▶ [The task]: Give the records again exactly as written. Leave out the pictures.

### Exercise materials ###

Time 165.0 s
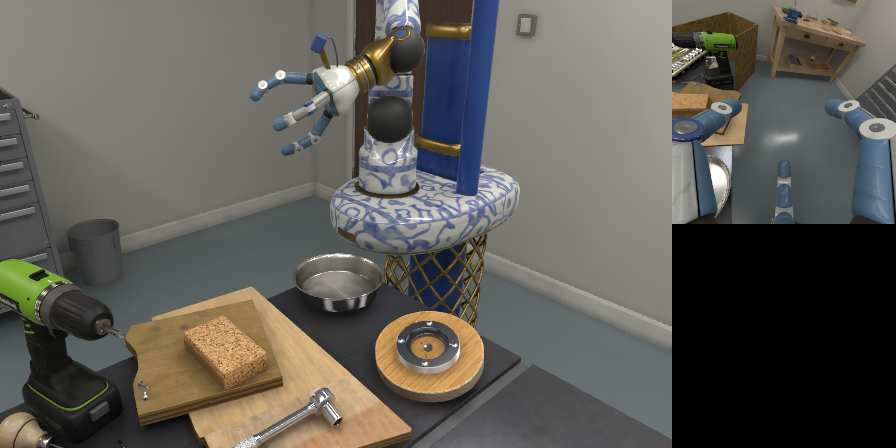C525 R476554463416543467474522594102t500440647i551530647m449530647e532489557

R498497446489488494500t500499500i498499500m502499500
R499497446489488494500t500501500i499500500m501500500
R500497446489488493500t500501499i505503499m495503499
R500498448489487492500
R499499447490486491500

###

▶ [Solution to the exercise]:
Time 165.0 s
C525 R476554463416543467474522594102t500440647i551530647m449530647e532489557

R498497446489488494500t500499500i498499500m502499500
R499497446489488494500t500501500i499500500m501500500
R500497446489488493500t500501499i505503499m495503499
R500498448489487492500
R499499447490486491500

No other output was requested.